Find the eccentricity of the ellipse of minor axis is 2b, if the line segment joining the foci subtends an angle `2alpha` at the upper vertex. Also, find the equation of the ellipse if the major axis is 2√2

To solve the problem, we need to find the eccentricity of the ellipse given that the minor axis is \(2b\) and the line segment joining the foci subtends an angle \(2\alpha\) at the upper vertex.
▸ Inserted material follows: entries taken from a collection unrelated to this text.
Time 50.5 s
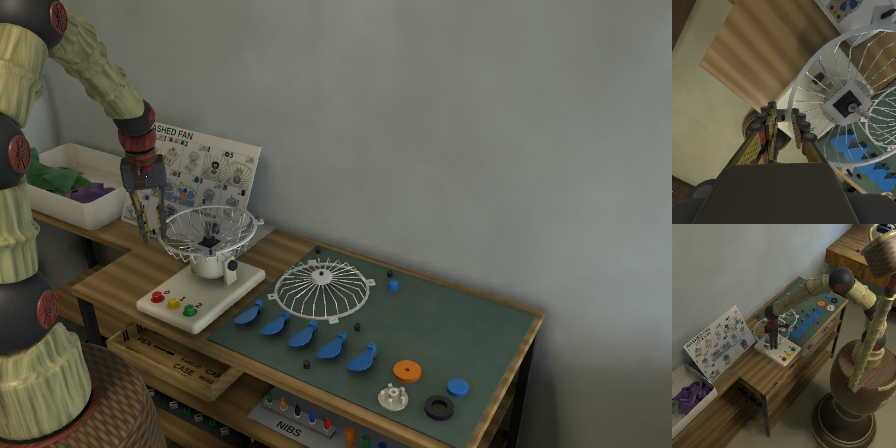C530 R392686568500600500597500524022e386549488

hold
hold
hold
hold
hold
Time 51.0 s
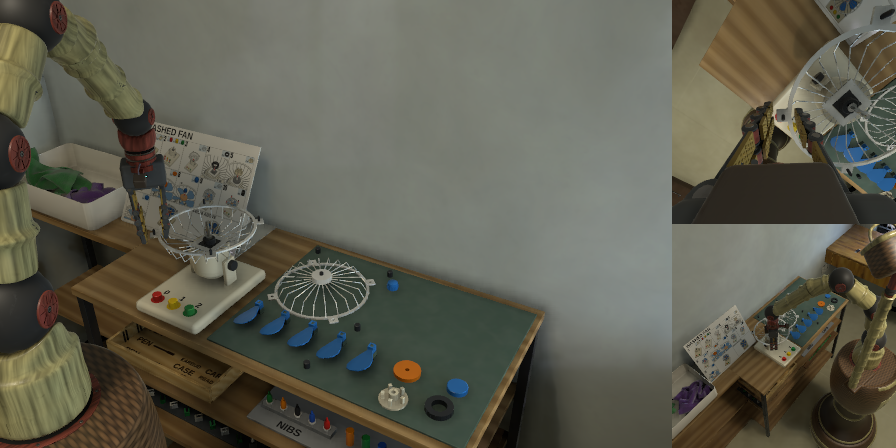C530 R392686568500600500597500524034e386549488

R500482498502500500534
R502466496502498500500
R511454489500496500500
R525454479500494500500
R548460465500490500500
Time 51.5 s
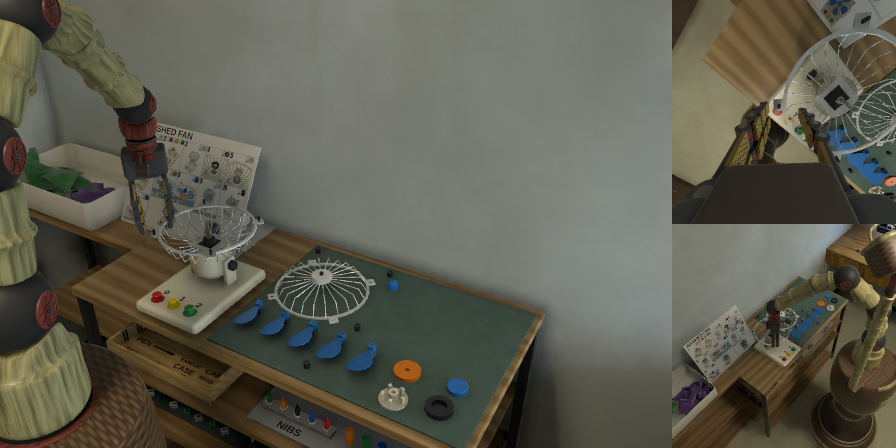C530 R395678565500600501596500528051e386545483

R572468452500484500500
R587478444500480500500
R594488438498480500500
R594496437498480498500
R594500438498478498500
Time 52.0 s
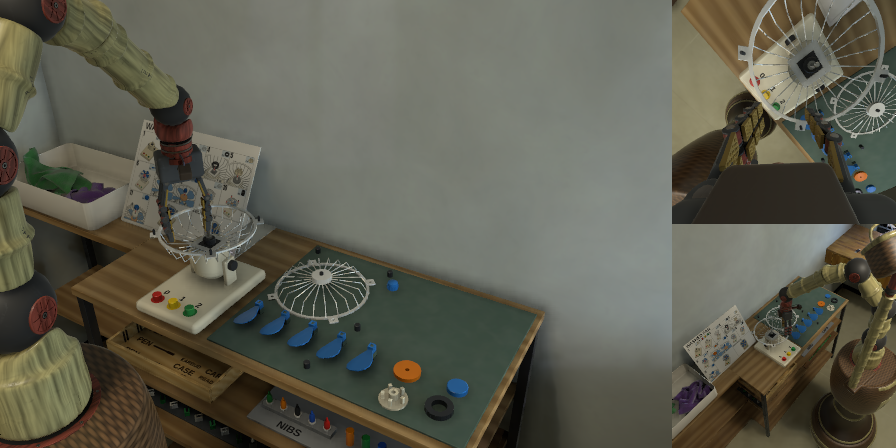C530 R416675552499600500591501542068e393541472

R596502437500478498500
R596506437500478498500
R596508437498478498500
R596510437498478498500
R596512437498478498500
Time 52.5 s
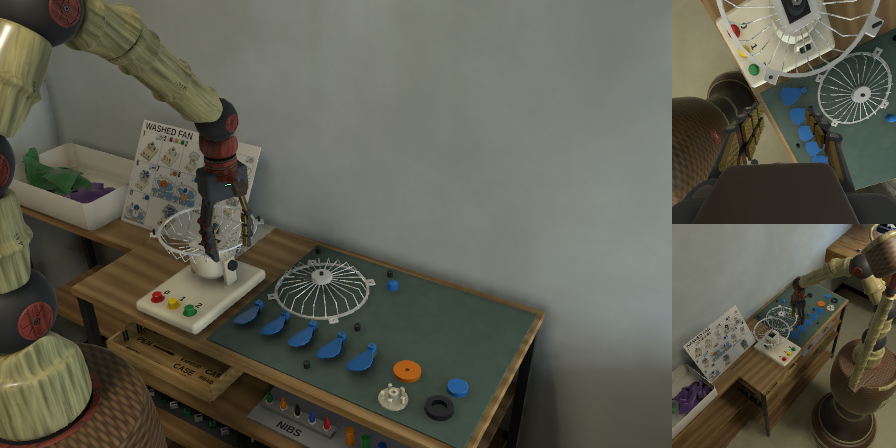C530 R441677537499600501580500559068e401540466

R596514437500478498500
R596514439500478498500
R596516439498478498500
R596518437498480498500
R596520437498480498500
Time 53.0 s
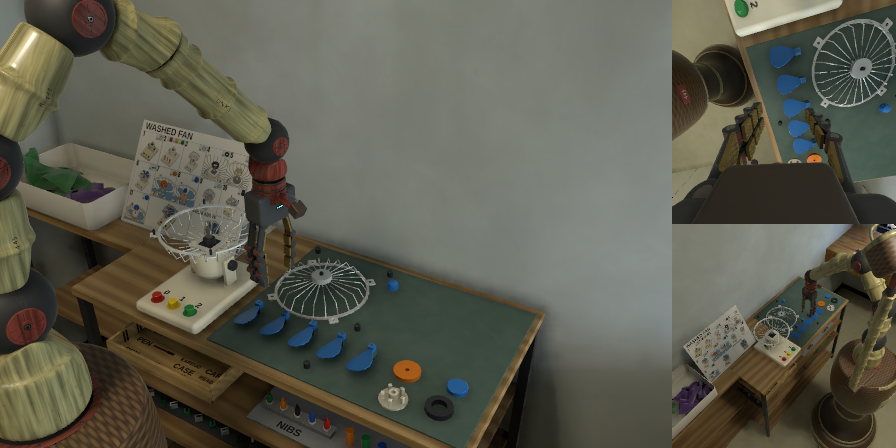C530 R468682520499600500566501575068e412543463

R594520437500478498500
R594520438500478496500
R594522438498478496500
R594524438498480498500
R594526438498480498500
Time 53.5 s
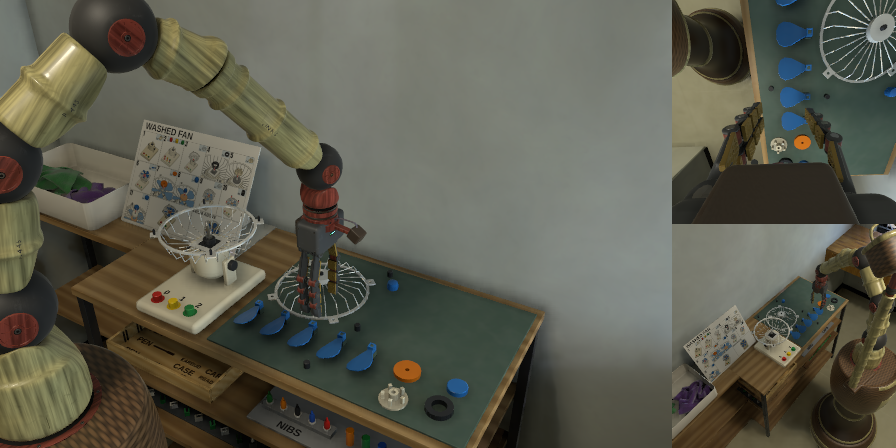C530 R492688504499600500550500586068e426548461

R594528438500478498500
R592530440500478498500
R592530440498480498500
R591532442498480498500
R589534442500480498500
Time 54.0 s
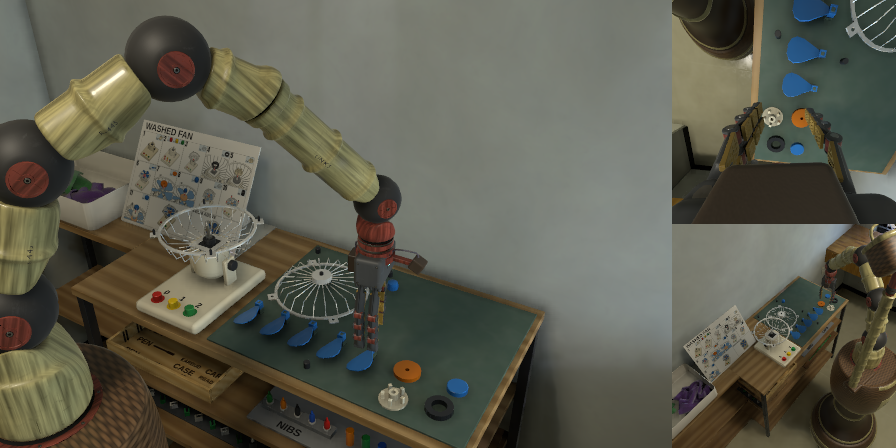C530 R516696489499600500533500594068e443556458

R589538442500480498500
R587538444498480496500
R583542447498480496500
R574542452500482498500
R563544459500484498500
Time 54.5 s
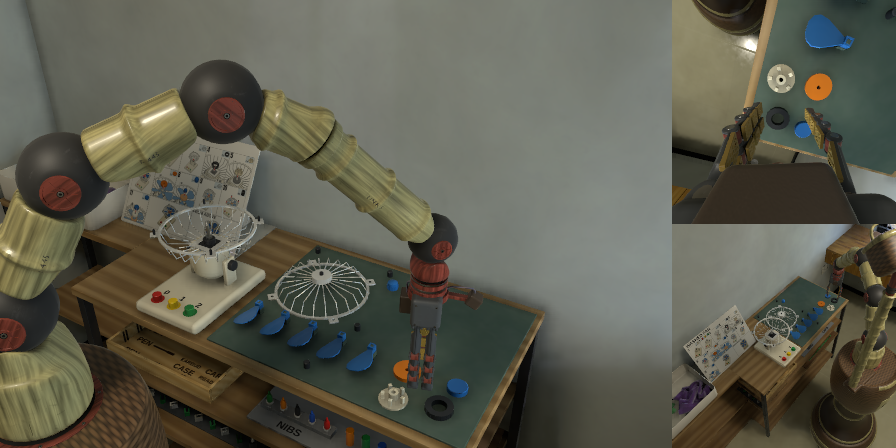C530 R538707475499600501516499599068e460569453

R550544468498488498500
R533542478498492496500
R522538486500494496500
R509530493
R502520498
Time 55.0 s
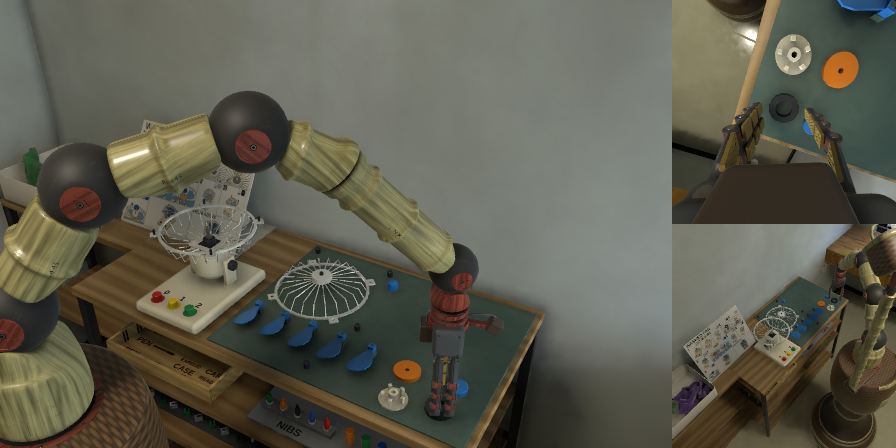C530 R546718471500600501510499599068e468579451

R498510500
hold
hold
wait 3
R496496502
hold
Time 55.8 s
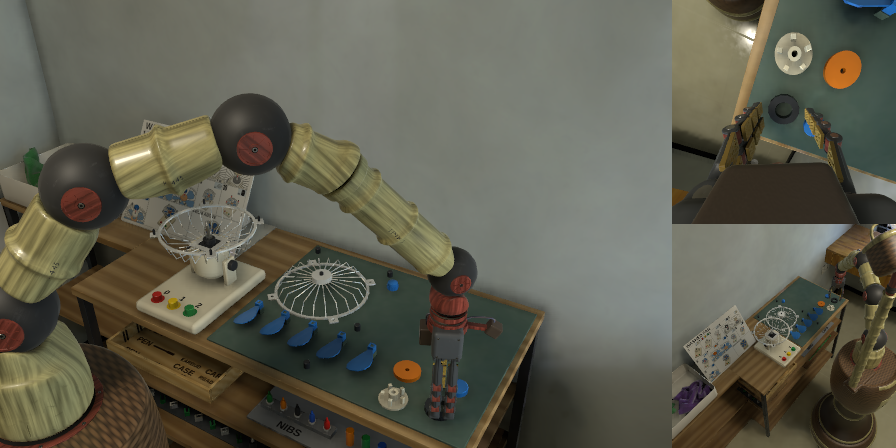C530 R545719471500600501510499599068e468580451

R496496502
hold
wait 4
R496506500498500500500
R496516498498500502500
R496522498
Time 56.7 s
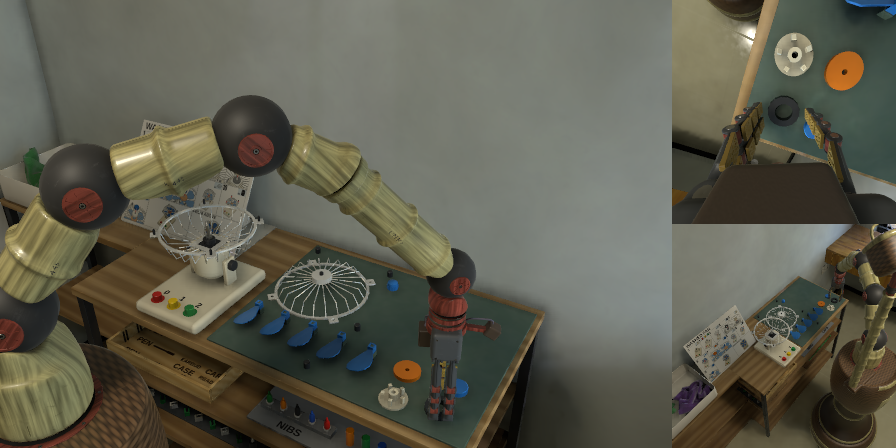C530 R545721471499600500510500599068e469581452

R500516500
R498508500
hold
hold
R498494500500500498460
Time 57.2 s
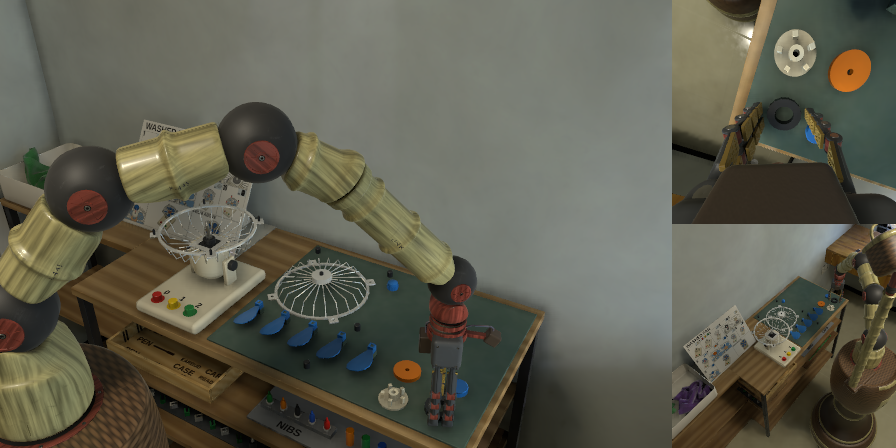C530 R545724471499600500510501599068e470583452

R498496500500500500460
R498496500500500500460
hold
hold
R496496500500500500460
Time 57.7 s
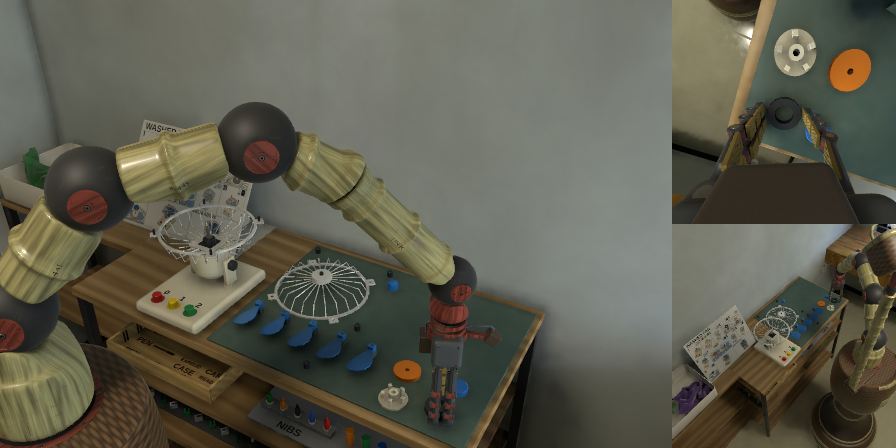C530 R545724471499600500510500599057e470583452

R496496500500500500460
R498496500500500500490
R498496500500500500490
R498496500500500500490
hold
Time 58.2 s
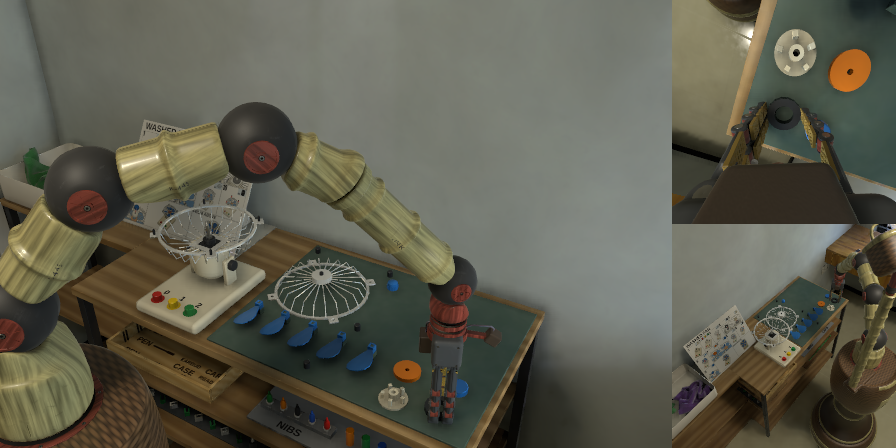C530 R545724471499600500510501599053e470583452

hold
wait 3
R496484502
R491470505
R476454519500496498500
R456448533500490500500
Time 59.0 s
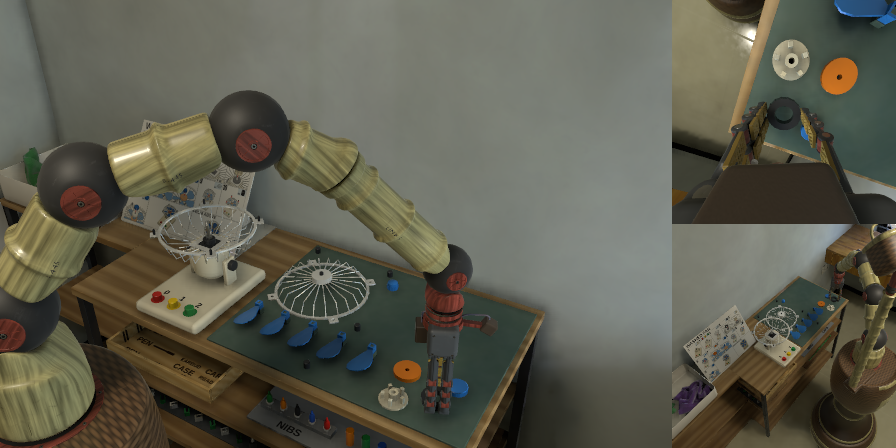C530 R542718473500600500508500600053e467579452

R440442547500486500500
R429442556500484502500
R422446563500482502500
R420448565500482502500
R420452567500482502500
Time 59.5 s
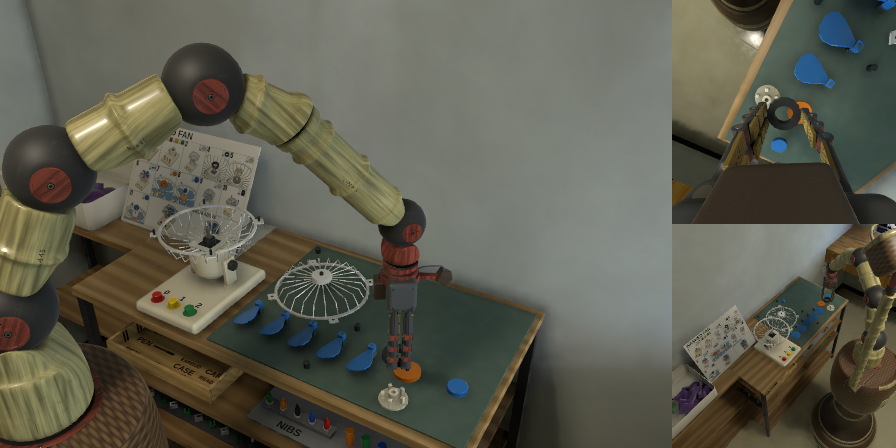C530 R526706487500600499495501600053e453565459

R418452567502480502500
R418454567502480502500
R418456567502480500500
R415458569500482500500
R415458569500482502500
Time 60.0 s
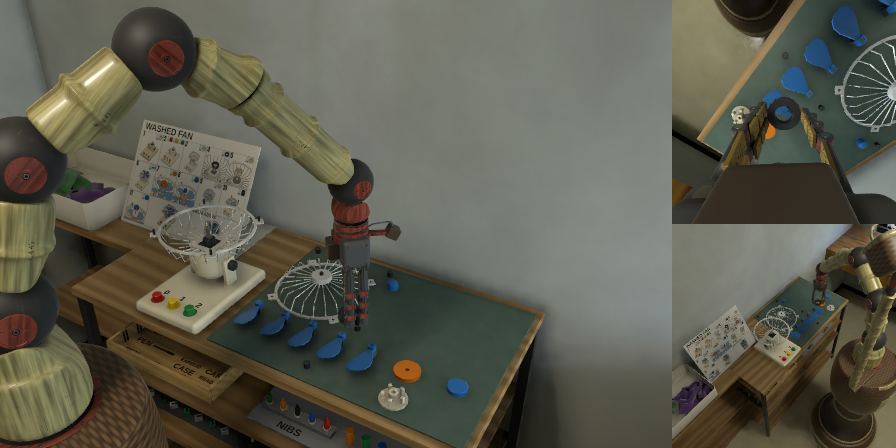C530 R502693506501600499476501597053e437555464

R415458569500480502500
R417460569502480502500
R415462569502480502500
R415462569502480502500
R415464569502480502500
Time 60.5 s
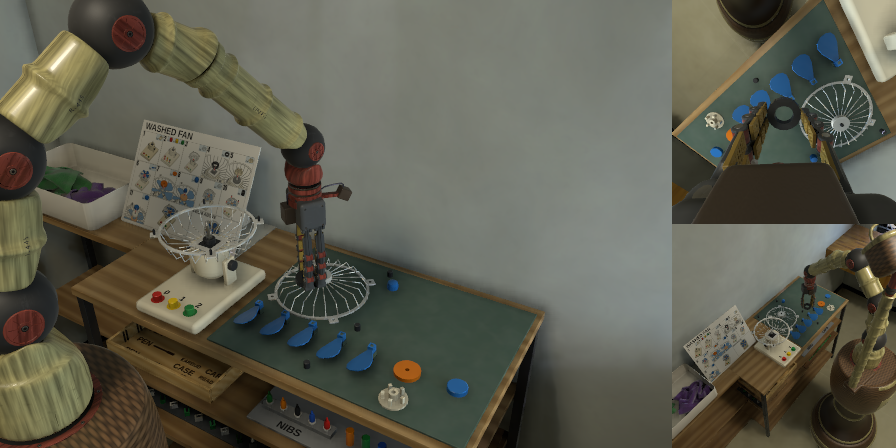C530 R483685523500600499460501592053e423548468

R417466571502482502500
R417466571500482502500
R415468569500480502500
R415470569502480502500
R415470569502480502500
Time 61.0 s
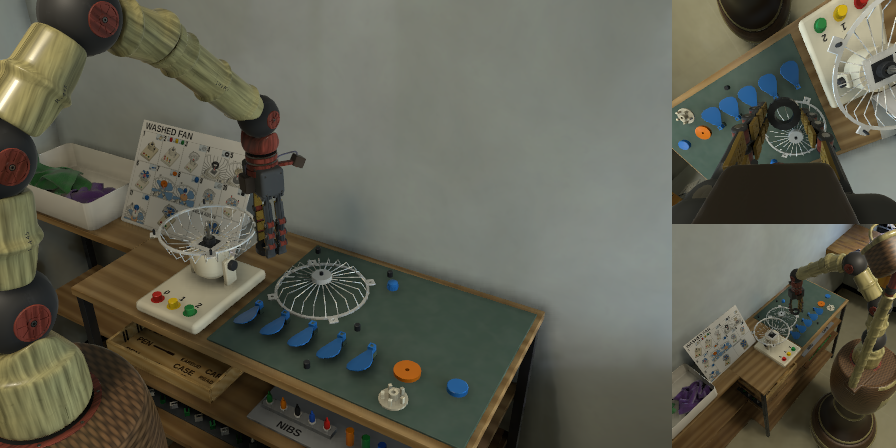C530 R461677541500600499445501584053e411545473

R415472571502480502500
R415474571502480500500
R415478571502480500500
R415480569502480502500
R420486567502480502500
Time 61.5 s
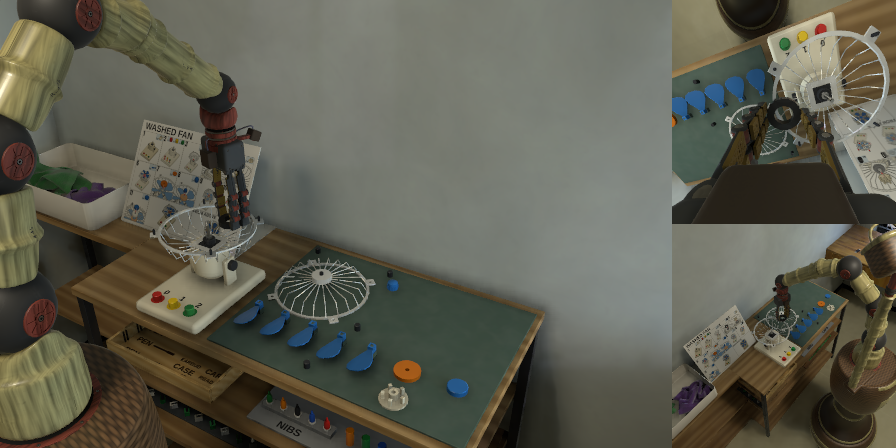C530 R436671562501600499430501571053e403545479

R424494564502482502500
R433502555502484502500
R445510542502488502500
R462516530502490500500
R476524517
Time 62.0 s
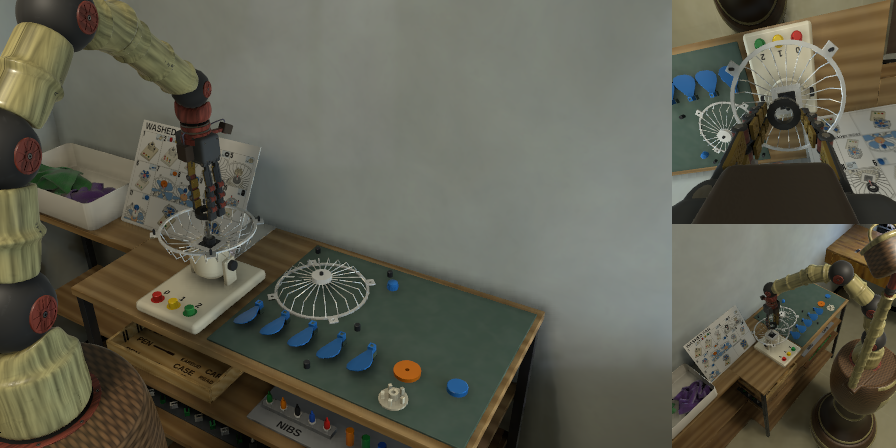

We also need to find the equation of the ellipse given that the major axis is \(2\sqrt{2}\). ### Step 1: Understand the properties of the ellipse The standard form of an ellipse with a horizontal major axis is given by: \[ \frac{x^2}{a^2} + \frac{y^2}{b^2} = 1 \] where \(2a\) is the length of the major axis and \(2b\) is the length of the minor axis. ### Step 2: Identify the values of \(a\) and \(b\) From the problem, we know: - The minor axis is \(2b\), so \(b = 1\) (since \(2b = 2\)). - The major axis is \(2\sqrt{2}\), so \(a = \sqrt{2}\) (since \(2a = 2\sqrt{2}\)). ### Step 3: Use the relationship between \(a\), \(b\), and eccentricity \(e\) The relationship between \(a\), \(b\), and eccentricity \(e\) for an ellipse is given by: \[ b^2 = a^2(1 - e^2) \] Substituting the values of \(a\) and \(b\): \[ 1^2 = (\sqrt{2})^2(1 - e^2) \] This simplifies to: \[ 1 = 2(1 - e^2) \] \[ 1 = 2 - 2e^2 \] \[ 2e^2 = 2 - 1 \] \[ 2e^2 = 1 \] \[ e^2 = \frac{1}{2} \] Taking the square root gives: \[ e = \frac{1}{\sqrt{2}} = \frac{\sqrt{2}}{2} \] ### Step 4: Find the equation of the ellipse Now that we have \(a\) and \(b\), we can write the equation of the ellipse: \[ \frac{x^2}{(\sqrt{2})^2} + \frac{y^2}{1^2} = 1 \] This simplifies to: \[ \frac{x^2}{2} + y^2 = 1 \] ### Final Results 1. The eccentricity \(e\) of the ellipse is \(\frac{\sqrt{2}}{2}\). 2. The equation of the ellipse is \(\frac{x^2}{2} + y^2 = 1\).